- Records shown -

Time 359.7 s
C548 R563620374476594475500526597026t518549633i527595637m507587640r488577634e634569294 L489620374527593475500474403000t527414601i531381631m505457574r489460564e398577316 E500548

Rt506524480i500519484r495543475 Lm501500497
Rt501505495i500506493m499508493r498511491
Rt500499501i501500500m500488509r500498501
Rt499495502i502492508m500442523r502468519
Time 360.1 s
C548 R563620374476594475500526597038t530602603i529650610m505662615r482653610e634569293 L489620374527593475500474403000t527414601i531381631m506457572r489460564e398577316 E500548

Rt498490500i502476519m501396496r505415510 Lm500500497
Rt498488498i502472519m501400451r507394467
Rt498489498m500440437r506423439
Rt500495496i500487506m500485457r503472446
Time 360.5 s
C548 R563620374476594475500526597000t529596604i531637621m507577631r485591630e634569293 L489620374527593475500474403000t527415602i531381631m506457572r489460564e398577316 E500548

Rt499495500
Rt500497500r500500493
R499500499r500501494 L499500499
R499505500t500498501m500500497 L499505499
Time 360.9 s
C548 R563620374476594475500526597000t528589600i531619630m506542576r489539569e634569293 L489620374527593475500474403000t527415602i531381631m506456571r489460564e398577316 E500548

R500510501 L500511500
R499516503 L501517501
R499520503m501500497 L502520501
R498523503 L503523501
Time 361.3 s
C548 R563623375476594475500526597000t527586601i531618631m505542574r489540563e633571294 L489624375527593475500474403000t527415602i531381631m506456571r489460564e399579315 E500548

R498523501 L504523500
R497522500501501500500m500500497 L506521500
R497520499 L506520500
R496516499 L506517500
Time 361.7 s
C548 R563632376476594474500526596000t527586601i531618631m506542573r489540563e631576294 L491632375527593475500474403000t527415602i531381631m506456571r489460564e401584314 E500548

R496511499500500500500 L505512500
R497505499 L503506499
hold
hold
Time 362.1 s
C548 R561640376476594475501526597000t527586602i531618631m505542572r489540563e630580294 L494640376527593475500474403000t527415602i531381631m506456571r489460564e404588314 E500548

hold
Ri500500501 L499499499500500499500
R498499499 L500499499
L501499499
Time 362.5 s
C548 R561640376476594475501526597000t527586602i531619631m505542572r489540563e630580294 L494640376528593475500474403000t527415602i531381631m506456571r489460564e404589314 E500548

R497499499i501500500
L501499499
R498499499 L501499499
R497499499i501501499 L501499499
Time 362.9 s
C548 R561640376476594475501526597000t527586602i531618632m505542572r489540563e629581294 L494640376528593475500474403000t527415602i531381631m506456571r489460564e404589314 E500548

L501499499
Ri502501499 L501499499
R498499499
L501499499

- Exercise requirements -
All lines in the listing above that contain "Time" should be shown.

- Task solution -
Time 359.7 s
Time 360.1 s
Time 360.5 s
Time 360.9 s
Time 361.3 s
Time 361.7 s
Time 362.1 s
Time 362.5 s
Time 362.9 s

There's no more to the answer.